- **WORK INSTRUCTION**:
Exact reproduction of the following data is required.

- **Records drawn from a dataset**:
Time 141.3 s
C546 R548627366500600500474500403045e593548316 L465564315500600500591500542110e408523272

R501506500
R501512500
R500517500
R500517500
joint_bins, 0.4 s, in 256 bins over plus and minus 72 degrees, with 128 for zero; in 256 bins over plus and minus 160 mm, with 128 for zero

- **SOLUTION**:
Time 141.3 s
C546 R548627366500600500474500403045e593548316 L465564315500600500591500542110e408523272

R501506500
R501512500
R500517500
R500517500
joint_bins, 0.4 s, in 256 bins over plus and minus 72 degrees, with 128 for zero; in 256 bins over plus and minus 160 mm, with 128 for zero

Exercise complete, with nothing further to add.